Warmth pooled in Henry’s chest, and he smiled down at the floor. Two more steps, their strides evenly matched, and the second they were under the mistletoe, numerous voices started hooting and hollering from around the room. Susie’s was, without a shred of doubt, one of them.
Rolling his eyes, Henry turned to face Joey, who was wavering in place.
“You sure?” Joey asked quietly.
“Don’t leave me in suspense, Mr. Drew.”
Bouncing between hesitant and eager, like he both wanted to give Henry time to change his mind but also wanted to go through with it before Henry could, Joey ducked down, paused, and pressed a quick kiss to Henry’s lips, his hands resting gently on Henry’s sides. He straightened but didn’t let go.
In the midst of half their coworkers audibly losing their minds in drunken glee, Henry glared lightly. “C’mon, Joey. Like you mean it.”

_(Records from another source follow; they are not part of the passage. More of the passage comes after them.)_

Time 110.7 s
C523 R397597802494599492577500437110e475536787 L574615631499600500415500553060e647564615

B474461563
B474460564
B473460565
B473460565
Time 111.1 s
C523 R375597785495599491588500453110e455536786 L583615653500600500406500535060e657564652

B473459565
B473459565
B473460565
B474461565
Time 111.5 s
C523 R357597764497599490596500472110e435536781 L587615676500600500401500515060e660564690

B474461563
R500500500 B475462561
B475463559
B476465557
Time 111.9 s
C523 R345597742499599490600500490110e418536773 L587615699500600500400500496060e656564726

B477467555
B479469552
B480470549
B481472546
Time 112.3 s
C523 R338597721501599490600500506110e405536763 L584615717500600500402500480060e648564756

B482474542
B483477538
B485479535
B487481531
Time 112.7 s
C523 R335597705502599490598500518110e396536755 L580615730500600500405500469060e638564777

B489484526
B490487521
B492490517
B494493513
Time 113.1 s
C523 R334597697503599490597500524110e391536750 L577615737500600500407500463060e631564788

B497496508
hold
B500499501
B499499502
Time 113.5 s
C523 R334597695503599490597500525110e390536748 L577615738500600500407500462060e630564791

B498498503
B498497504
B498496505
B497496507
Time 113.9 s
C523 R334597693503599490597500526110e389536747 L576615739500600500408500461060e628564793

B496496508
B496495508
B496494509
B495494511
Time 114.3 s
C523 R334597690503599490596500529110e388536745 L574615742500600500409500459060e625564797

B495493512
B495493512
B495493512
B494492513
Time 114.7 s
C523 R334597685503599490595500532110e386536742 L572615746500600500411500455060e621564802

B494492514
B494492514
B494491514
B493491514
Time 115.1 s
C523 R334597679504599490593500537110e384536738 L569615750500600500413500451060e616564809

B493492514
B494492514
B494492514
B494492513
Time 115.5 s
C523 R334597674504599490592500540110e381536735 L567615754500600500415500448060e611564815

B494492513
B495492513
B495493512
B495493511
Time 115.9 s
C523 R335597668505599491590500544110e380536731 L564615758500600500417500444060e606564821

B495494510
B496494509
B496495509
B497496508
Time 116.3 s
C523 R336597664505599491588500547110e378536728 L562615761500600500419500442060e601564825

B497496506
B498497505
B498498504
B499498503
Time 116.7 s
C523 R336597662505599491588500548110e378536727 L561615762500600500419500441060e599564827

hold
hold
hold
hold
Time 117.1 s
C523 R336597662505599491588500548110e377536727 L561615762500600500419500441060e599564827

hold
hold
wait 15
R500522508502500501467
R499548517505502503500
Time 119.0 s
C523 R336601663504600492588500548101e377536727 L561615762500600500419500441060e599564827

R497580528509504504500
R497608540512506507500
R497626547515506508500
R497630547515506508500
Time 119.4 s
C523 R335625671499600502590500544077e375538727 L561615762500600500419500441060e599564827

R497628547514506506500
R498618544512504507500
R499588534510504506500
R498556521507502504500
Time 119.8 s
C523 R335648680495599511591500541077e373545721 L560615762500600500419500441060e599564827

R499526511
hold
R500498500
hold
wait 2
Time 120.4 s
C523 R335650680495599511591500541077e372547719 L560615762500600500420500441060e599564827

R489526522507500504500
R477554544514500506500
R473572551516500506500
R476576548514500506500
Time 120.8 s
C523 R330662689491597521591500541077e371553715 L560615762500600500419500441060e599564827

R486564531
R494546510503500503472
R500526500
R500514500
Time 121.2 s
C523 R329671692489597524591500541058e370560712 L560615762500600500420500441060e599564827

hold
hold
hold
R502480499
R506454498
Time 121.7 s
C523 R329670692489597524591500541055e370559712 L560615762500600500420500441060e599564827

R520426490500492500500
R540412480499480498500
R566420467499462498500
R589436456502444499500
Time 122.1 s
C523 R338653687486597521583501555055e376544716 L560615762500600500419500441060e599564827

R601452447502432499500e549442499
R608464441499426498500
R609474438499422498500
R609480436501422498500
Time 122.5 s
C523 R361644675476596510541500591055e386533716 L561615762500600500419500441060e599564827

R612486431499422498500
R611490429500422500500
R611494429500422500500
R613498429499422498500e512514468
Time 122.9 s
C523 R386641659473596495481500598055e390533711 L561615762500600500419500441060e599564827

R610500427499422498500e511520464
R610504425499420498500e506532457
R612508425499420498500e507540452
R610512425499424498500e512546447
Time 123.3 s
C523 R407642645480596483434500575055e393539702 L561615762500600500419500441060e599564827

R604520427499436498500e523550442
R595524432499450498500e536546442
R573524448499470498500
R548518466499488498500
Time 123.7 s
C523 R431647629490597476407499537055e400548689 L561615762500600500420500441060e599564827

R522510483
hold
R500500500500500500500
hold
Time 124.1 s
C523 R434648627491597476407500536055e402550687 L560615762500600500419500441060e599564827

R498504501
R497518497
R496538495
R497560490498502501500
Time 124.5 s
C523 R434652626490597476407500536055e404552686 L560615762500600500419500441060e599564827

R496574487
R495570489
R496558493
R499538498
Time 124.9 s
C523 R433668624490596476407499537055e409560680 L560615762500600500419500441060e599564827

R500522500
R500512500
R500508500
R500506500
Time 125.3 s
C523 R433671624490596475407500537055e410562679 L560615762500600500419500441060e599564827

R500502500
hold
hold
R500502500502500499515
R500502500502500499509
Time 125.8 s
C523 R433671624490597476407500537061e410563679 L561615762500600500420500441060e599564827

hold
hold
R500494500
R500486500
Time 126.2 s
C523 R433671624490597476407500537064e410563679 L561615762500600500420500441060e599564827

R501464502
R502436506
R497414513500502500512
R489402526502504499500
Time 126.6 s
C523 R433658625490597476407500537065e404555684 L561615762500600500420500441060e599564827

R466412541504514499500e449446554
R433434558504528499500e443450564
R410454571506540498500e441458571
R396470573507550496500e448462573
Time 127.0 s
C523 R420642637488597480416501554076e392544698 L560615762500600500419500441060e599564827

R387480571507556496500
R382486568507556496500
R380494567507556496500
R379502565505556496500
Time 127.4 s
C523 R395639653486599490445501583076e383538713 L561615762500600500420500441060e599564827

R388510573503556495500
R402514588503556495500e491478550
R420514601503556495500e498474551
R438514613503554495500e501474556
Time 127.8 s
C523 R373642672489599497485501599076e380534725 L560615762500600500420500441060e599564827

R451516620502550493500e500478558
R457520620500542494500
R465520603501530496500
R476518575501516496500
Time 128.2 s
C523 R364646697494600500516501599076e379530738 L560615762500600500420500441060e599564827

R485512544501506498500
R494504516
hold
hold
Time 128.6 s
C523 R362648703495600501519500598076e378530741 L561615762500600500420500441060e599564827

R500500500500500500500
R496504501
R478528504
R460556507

And that was how Henry found himself being dipped backward, Joey gladly swallowing his surprised laughter down as he went about trying to devour Henry. Not that Henry had any complaints.
• • •
Years later, Susie would receive a generous gift basket with a photo attached instead of a note. It featured Henry with a furious flush on the parts of his cheeks not covered by his right hand, his left intertwined with and held aloft by Joey’s. The former was glaring off to the side—rendered entirely ineffective with the happy tears glistening behind his glasses—the latter mid-laugh as he showed off the ring on Henry’s finger.
He said yes!! was enthusiastically scrawled across the back in Joey’s stick-straight handwriting. And just beneath it, in Henry’s, You got me into this mess, so you better see me through to the end. How does best woman sound?